An automatic shelf registration statement (including a
prospectus) relating to the offering of common stock was filed with
the Securities and Exchange Commission (SEC) on November 4, 2014
and became effective upon filing. Before you invest, you should
read the registration statement, prospectus and other documents
Quintiles has made available with the SEC for information about
Quintiles and the offering. You may obtain these documents free of
charge by visiting EDGAR on the SEC website at www.sec.gov.
Alternatively, copies of the prospectus and accompanying prospectus
supplement, when available, may be obtained from: Citigroup, c/o
Broadridge Financial Solutions, 1155 Long Island Avenue, Edgewood,
NY 11717 (Tel: 800-831-9146).
This press release shall not constitute an offer to sell or the
solicitation of an offer to buy, nor shall there be any sale of
these securities in any state or other jurisdiction in which such
an offer, solicitation or sale would be unlawful prior to
registration or qualification under the securities laws of any such
state or other jurisdiction.
Forward-Looking Statements
This press release contains forward-looking statements within
the meaning of Section 27A of the Securities Act of 1933, as
amended, and Section 21E of the Securities Exchange Act of 1934, as
amended.
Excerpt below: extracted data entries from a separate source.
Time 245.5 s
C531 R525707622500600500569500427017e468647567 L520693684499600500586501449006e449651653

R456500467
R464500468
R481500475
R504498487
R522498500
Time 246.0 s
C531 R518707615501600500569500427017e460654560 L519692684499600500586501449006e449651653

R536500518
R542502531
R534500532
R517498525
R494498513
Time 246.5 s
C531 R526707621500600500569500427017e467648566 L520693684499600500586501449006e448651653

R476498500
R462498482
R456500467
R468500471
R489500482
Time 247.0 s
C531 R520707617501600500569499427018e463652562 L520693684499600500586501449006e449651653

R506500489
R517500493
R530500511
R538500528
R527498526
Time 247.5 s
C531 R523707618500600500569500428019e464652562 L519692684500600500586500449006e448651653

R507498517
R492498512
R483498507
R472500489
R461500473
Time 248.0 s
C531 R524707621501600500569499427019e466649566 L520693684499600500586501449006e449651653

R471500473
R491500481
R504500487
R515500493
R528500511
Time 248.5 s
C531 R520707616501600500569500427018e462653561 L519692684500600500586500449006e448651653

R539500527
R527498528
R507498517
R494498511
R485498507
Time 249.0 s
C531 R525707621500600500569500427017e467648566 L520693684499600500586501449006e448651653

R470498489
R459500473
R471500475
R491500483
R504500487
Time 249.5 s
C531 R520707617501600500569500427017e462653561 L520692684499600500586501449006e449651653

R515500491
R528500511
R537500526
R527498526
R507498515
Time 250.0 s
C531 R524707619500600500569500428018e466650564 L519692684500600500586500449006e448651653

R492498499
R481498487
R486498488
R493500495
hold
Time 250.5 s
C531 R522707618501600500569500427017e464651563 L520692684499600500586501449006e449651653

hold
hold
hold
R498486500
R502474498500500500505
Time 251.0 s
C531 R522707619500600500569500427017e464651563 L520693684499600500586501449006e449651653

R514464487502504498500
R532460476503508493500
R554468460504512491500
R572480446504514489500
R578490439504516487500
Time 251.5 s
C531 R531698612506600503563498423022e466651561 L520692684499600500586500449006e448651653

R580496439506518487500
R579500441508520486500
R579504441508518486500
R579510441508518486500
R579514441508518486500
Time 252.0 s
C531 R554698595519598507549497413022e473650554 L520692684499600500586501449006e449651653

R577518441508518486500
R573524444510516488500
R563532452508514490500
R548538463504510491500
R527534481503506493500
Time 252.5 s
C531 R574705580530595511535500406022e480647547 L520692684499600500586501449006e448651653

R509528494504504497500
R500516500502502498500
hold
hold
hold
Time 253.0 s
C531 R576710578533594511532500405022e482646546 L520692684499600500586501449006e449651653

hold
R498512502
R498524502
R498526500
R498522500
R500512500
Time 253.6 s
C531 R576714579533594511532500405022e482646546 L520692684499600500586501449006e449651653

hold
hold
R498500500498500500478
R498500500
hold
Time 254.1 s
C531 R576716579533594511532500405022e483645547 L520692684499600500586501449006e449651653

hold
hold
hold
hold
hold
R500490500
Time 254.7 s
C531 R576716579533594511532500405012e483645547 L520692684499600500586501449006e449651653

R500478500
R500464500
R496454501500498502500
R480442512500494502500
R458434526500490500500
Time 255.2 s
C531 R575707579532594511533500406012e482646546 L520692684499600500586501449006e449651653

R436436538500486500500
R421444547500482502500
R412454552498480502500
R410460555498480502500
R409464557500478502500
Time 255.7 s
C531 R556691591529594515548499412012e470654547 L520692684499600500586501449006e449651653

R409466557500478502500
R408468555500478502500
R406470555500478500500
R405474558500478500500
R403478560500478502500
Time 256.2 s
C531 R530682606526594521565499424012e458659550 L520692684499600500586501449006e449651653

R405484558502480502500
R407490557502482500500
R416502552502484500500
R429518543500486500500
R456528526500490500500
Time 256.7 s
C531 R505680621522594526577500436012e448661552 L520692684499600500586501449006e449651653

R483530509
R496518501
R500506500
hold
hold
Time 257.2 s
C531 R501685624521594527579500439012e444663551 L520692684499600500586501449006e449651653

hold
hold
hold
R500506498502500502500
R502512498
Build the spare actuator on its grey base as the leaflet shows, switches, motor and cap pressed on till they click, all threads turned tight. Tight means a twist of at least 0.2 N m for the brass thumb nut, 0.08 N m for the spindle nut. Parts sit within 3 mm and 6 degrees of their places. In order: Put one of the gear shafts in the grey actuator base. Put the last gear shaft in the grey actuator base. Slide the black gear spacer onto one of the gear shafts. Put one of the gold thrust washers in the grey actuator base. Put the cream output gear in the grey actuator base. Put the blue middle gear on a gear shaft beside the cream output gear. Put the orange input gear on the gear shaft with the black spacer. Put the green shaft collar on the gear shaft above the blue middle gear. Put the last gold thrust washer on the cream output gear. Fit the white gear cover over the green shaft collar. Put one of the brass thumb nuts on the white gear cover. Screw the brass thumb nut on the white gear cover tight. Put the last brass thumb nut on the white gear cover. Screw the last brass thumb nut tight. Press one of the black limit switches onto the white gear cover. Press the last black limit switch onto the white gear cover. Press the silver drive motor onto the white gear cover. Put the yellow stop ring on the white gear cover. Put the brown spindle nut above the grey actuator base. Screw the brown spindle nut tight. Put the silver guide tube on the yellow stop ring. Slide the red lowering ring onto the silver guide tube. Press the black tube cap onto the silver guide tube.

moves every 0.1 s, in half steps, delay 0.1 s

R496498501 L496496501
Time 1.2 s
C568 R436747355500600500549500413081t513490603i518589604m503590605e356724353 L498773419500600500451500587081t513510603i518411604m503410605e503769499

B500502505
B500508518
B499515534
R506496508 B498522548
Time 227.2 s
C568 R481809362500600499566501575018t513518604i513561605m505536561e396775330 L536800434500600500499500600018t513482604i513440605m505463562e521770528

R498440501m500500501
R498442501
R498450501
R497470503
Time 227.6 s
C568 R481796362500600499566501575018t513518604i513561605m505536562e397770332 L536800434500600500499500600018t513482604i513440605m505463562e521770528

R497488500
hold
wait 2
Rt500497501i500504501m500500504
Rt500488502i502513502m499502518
Such forward-looking statements reflect, among other
things, our current expectations and anticipated results of
operations, all of which are subject to known and unknown risks,
uncertainties and other factors that may cause actual results,
performance or achievements, market trends or industry results to
differ materially from those expressed or implied by such
forward-looking statements. Therefore, any statements contained
herein that are not statements of historical fact may be
forward-looking statements and should be evaluated as such. Without
limiting the foregoing, the words “anticipates,” “believes,”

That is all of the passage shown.